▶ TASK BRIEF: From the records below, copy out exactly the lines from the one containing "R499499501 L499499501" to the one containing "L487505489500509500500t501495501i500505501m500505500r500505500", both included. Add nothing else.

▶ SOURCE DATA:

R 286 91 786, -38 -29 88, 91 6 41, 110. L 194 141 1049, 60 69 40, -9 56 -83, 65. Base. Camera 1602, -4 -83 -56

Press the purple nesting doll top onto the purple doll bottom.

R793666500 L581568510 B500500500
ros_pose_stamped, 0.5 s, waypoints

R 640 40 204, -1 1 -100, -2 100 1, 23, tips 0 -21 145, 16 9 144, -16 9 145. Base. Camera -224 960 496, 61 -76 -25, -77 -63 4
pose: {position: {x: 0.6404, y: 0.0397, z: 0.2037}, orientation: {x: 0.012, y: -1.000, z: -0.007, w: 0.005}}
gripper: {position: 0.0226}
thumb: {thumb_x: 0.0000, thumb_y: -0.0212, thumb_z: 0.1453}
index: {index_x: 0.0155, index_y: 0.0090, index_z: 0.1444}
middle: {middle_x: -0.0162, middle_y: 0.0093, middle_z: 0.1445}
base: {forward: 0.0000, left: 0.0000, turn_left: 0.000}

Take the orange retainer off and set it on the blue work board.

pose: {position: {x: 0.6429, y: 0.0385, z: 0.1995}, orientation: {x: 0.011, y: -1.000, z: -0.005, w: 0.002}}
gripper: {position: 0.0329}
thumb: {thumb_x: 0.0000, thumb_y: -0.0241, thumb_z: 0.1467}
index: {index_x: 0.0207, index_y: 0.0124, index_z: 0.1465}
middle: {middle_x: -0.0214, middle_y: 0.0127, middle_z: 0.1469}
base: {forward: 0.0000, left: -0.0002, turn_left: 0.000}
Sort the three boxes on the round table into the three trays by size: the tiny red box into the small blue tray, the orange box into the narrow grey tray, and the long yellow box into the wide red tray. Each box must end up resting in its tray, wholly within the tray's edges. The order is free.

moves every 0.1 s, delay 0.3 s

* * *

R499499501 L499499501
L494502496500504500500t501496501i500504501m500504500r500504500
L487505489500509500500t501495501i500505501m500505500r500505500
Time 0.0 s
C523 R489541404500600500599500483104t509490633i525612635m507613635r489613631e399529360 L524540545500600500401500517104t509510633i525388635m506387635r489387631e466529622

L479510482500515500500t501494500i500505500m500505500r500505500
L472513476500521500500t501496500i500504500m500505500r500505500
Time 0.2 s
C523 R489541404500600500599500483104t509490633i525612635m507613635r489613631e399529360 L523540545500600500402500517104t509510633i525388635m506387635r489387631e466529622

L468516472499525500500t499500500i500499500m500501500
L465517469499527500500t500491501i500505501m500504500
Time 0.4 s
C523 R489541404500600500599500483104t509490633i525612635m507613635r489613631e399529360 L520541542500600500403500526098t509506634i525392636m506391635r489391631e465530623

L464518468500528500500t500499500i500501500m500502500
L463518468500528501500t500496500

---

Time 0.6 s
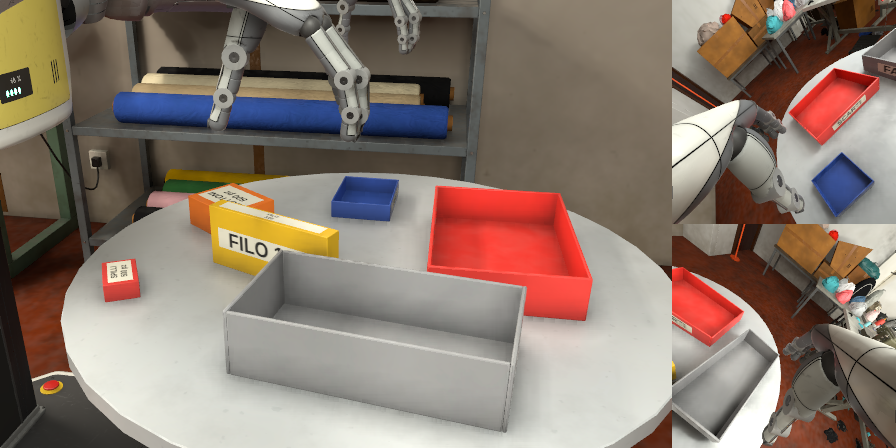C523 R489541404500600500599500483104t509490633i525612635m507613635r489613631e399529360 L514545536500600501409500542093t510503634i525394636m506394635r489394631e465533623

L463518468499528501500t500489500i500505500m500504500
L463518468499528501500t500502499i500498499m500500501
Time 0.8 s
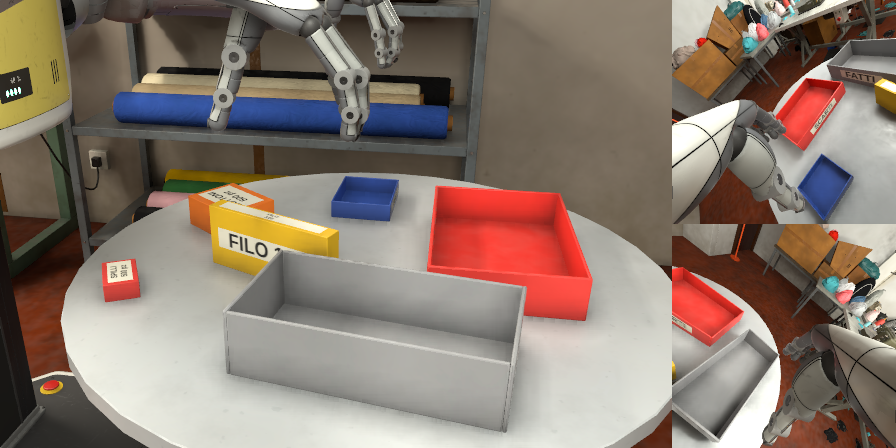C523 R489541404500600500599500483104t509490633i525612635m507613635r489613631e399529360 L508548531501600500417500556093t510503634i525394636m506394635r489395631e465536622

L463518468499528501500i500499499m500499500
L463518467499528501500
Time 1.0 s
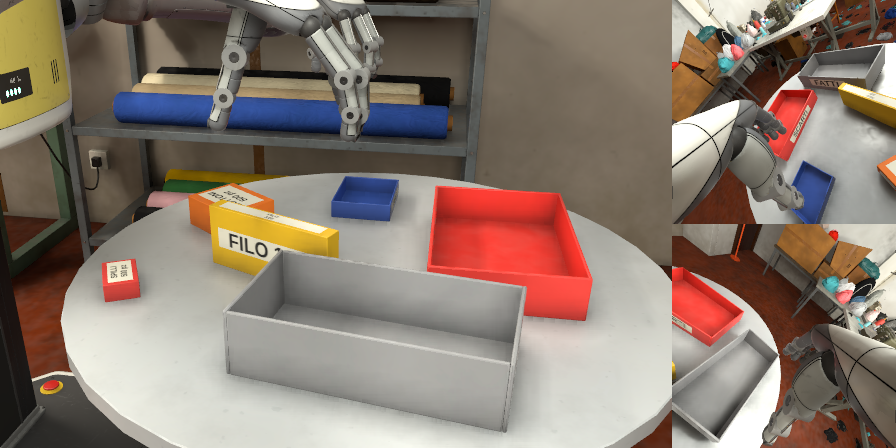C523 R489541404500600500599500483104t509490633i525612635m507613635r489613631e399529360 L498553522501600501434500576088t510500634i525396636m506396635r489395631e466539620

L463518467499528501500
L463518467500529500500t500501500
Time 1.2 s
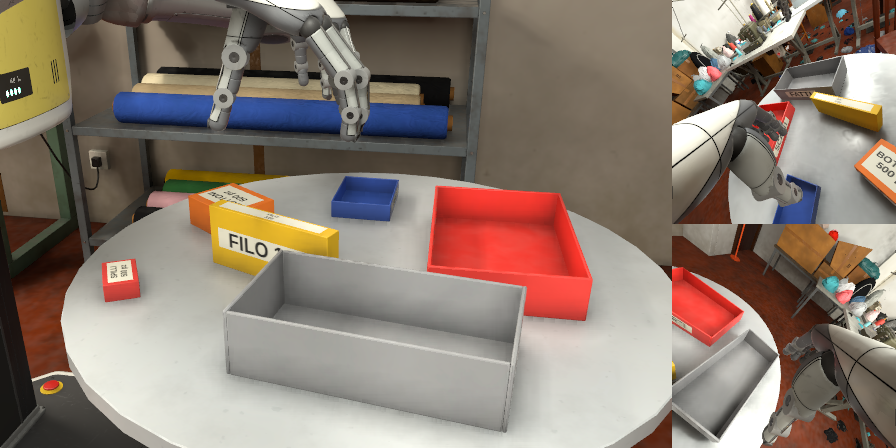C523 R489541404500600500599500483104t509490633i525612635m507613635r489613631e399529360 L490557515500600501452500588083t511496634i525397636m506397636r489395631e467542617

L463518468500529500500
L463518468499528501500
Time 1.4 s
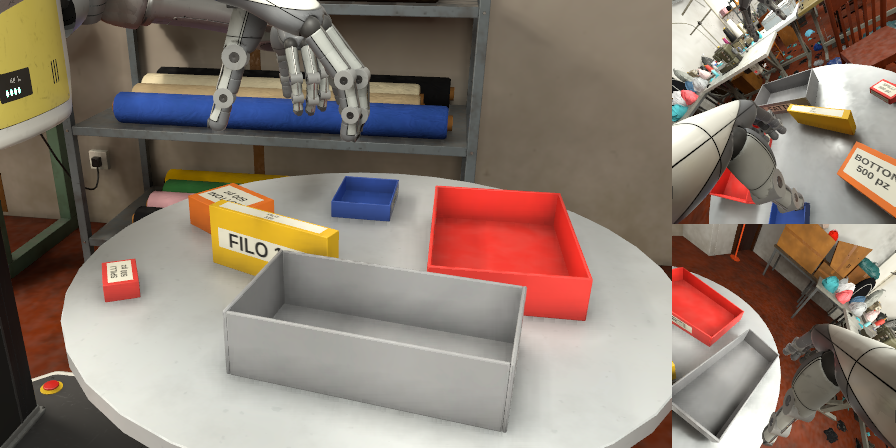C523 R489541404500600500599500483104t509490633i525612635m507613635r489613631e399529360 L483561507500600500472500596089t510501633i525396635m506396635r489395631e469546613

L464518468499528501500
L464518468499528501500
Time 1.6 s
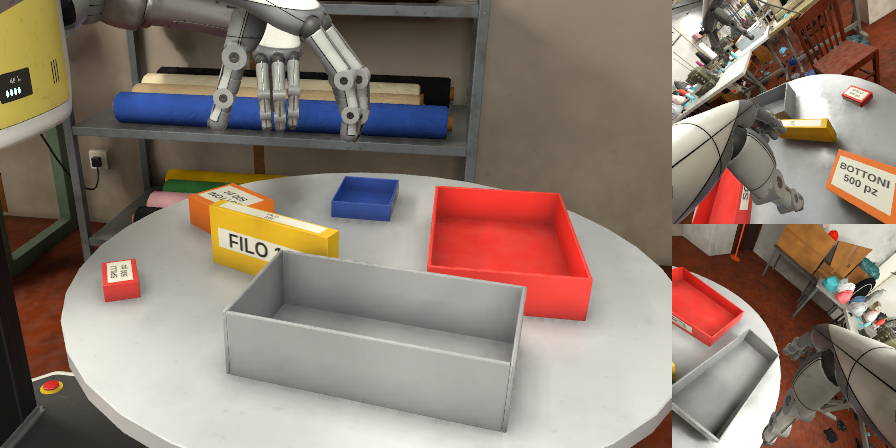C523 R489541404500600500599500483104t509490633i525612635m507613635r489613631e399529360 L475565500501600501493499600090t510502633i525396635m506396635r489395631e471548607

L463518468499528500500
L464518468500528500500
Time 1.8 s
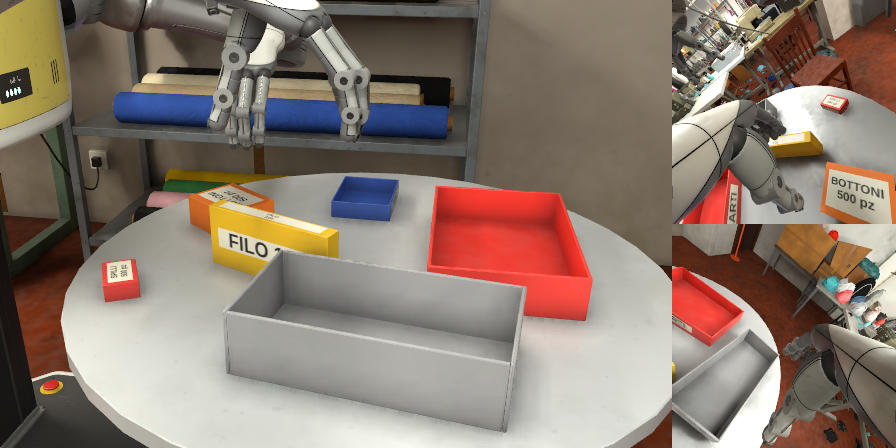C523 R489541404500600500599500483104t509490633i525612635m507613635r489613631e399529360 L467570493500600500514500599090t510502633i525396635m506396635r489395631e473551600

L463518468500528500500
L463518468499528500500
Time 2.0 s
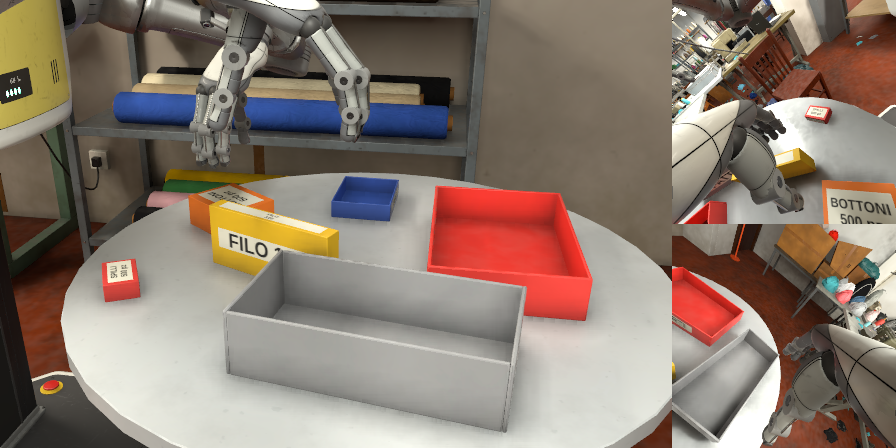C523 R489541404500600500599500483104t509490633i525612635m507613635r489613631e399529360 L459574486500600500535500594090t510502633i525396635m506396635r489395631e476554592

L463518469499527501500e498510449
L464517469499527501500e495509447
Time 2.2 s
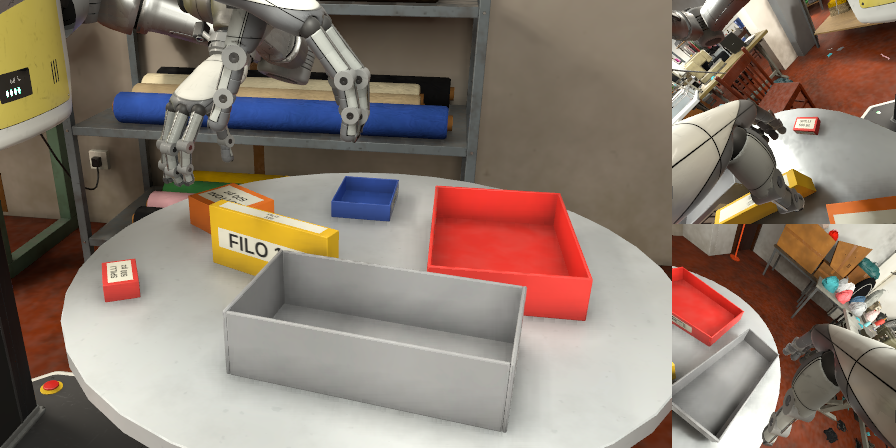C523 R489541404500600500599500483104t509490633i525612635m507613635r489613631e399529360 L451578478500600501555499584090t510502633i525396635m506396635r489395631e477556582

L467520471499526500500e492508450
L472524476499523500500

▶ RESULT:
R499499501 L499499501
L494502496500504500500t501496501i500504501m500504500r500504500
L487505489500509500500t501495501i500505501m500505500r500505500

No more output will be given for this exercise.